In response to challenges in software supply chain security, several organisations have created infrastructures to independently build commodity open source projects and release the resulting binaries. Build platform variability can strengthen security as it facilitates the detection of compromised build environments. Furthermore, by improving the security posture of the build platform and collecting provenance information during the build, the resulting artifacts can be used with greater trust. Such offerings are now available from Google, Oracle and RedHat. The availability of multiple binaries built from the same sources creates new challenges and opportunities, and raises questions such as: 'Does build A confirm the integrity of build B?' or 'Can build A reveal a compromised build B?'. To answer such questions requires a notion of equivalence between binaries.
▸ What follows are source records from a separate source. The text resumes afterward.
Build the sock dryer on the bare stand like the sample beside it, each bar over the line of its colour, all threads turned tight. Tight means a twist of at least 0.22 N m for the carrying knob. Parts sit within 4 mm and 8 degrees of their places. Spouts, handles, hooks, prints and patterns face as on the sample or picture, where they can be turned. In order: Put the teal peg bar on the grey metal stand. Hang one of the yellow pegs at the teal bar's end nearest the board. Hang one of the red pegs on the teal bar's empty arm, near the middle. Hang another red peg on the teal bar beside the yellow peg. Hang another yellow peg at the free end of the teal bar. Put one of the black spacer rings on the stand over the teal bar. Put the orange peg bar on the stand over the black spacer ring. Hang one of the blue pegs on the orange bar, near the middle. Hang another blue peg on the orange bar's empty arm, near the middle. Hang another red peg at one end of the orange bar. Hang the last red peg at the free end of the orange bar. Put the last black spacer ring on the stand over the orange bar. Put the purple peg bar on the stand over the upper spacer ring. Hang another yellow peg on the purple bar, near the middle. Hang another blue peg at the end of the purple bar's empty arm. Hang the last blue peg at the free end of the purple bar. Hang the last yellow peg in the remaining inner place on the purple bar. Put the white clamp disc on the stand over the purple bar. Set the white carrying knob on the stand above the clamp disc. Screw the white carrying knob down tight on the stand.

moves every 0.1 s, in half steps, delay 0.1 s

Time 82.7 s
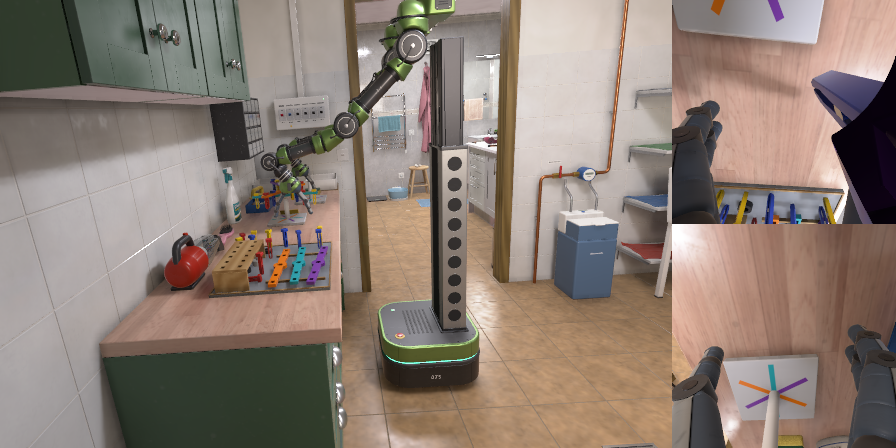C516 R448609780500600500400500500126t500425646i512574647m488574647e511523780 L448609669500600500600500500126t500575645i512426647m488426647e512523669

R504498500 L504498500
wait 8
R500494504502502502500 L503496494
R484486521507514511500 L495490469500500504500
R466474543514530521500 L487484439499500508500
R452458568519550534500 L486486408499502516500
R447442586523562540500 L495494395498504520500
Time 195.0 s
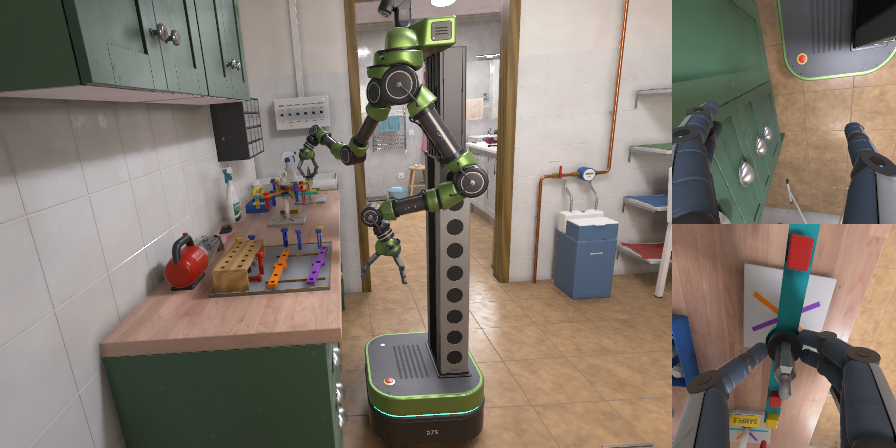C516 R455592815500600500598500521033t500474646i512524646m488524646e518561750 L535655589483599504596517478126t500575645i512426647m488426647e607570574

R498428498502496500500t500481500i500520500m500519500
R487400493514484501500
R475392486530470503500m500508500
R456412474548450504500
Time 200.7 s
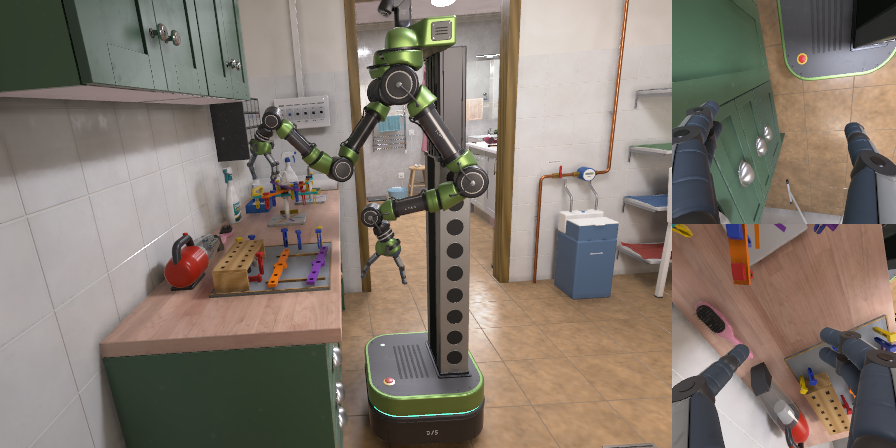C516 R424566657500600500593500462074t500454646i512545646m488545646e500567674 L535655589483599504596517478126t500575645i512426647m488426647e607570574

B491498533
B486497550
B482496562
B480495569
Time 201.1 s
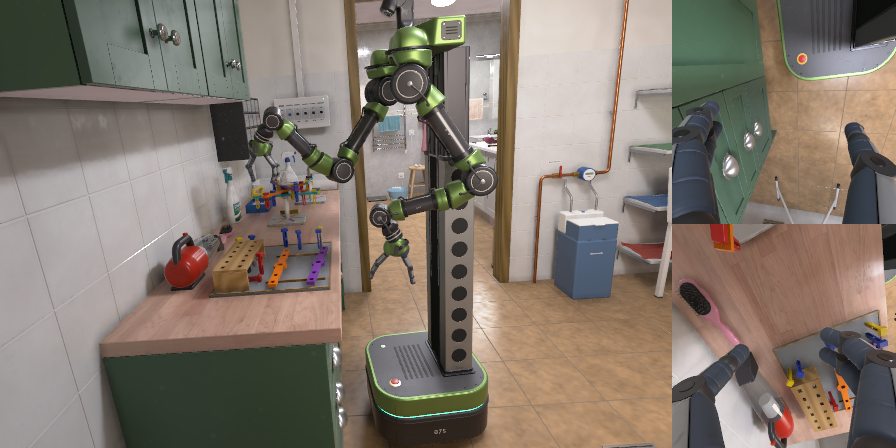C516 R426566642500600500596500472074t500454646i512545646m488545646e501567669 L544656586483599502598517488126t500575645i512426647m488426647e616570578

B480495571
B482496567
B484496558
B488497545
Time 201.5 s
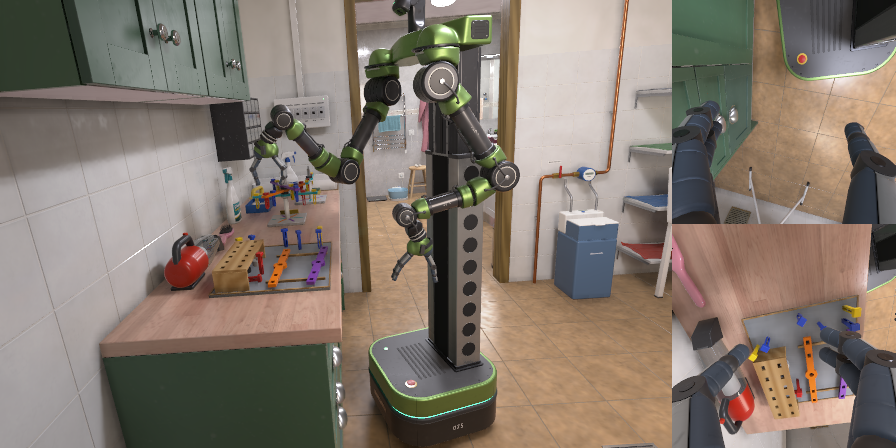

We demonstrate that the obvious approach based on bitwise equality has significant shortcomings in practice, and that there is value in opting for alternative notions. We conceptualise this by introducing levels of equivalence, inspired by clone detection types. We demonstrate the value of these new levels through several experiments. We construct a dataset consisting of Java binaries built from the same sources independently by different providers, resulting in 14,156 pairs of binaries in total. We then compare the compiled class files in those jar files and find that for 3,750 pairs of jars (26.49%) there is at least one such file that is different, also forcing the jar files and their cryptographic hashes to be different. However, based on the new equivalence levels, we can still establish that many of them are practically equivalent. We evaluate several candidate equivalence relations on a semi-synthetic dataset that provides oracles consisting of pairs of binaries that either should be, or must not be equivalent.

翻译：为应对软件供应链安全挑战，多家机构已建立独立构建通用开源项目并发布生成二进制文件的基础设施。构建平台的可变性能够增强安全性，因其有助于检测遭破坏的构建环境。此外，通过改善构建平台的安全态势并在构建过程中收集溯源信息，生成的可执行文件可获得更高信任度。此类服务现已由谷歌、甲骨文和红帽公司提供。同一源码生成多个二进制文件的可用性带来了新挑战与机遇，并引发诸如"构建A是否确认构建B的完整性？"或"构建A能否揭示构建B遭破坏？"等问题。回答这些问题需要建立二进制文件间的等价性概念。我们证明基于比特级相等的传统方法在实践中存在显著缺陷，而采用替代性等价概念具有重要价值。受克隆检测类型启发，我们通过引入等价性层级对此进行概念化。通过多项实验验证了这些新层级的价值。我们构建了由不同供应商独立构建同源Java二进制文件组成的数据集，共计14,156对二进制文件。通过比较这些jar文件中编译的类文件，发现在3,750对jar文件（26.49%）中至少存在一个差异文件，这也导致jar文件及其密码学哈希值必然不同。然而基于新的等价性层级，我们仍可判定其中多数文件具有实际等价性。我们在半合成数据集上评估了若干候选等价关系，该数据集提供了由应等价或必不等价的二进制文件对组成的判定基准。